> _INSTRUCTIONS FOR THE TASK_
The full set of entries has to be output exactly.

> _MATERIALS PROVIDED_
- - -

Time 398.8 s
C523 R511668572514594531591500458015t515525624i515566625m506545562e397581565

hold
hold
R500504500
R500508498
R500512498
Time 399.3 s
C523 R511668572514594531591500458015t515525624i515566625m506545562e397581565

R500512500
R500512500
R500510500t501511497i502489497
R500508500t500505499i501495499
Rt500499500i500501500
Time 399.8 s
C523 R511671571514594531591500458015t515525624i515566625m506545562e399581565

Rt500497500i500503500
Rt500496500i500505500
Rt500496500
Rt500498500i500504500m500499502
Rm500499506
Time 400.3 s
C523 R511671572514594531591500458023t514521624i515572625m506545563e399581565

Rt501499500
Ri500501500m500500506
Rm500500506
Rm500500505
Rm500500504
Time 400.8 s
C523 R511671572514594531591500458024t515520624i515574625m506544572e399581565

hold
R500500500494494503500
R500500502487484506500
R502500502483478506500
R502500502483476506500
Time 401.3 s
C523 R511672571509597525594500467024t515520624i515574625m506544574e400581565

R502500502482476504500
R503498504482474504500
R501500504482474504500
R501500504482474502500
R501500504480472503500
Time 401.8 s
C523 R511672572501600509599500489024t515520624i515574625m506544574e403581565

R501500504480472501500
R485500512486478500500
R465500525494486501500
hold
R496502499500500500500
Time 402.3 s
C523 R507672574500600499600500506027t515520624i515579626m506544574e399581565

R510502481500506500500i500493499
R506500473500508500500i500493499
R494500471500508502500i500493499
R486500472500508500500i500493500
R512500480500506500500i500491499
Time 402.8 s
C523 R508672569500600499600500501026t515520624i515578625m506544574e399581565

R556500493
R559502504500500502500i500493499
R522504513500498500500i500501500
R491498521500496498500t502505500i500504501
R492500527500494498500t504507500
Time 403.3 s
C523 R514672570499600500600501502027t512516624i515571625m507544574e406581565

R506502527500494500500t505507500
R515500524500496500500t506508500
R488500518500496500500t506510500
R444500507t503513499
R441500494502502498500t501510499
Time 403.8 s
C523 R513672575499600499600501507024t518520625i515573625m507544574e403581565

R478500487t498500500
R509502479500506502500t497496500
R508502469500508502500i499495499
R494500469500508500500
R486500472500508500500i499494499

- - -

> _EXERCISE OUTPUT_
Time 398.8 s
C523 R511668572514594531591500458015t515525624i515566625m506545562e397581565

hold
hold
R500504500
R500508498
R500512498
Time 399.3 s
C523 R511668572514594531591500458015t515525624i515566625m506545562e397581565

R500512500
R500512500
R500510500t501511497i502489497
R500508500t500505499i501495499
Rt500499500i500501500
Time 399.8 s
C523 R511671571514594531591500458015t515525624i515566625m506545562e399581565

Rt500497500i500503500
Rt500496500i500505500
Rt500496500
Rt500498500i500504500m500499502
Rm500499506
Time 400.3 s
C523 R511671572514594531591500458023t514521624i515572625m506545563e399581565

Rt501499500
Ri500501500m500500506
Rm500500506
Rm500500505
Rm500500504
Time 400.8 s
C523 R511671572514594531591500458024t515520624i515574625m506544572e399581565

hold
R500500500494494503500
R500500502487484506500
R502500502483478506500
R502500502483476506500
Time 401.3 s
C523 R511672571509597525594500467024t515520624i515574625m506544574e400581565

R502500502482476504500
R503498504482474504500
R501500504482474504500
R501500504482474502500
R501500504480472503500
Time 401.8 s
C523 R511672572501600509599500489024t515520624i515574625m506544574e403581565

R501500504480472501500
R485500512486478500500
R465500525494486501500
hold
R496502499500500500500
Time 402.3 s
C523 R507672574500600499600500506027t515520624i515579626m506544574e399581565

R510502481500506500500i500493499
R506500473500508500500i500493499
R494500471500508502500i500493499
R486500472500508500500i500493500
R512500480500506500500i500491499
Time 402.8 s
C523 R508672569500600499600500501026t515520624i515578625m506544574e399581565

R556500493
R559502504500500502500i500493499
R522504513500498500500i500501500
R491498521500496498500t502505500i500504501
R492500527500494498500t504507500
Time 403.3 s
C523 R514672570499600500600501502027t512516624i515571625m507544574e406581565

R506502527500494500500t505507500
R515500524500496500500t506508500
R488500518500496500500t506510500
R444500507t503513499
R441500494502502498500t501510499
Time 403.8 s
C523 R513672575499600499600501507024t518520625i515573625m507544574e403581565

R478500487t498500500
R509502479500506502500t497496500
R508502469500508502500i499495499
R494500469500508500500
R486500472500508500500i499494499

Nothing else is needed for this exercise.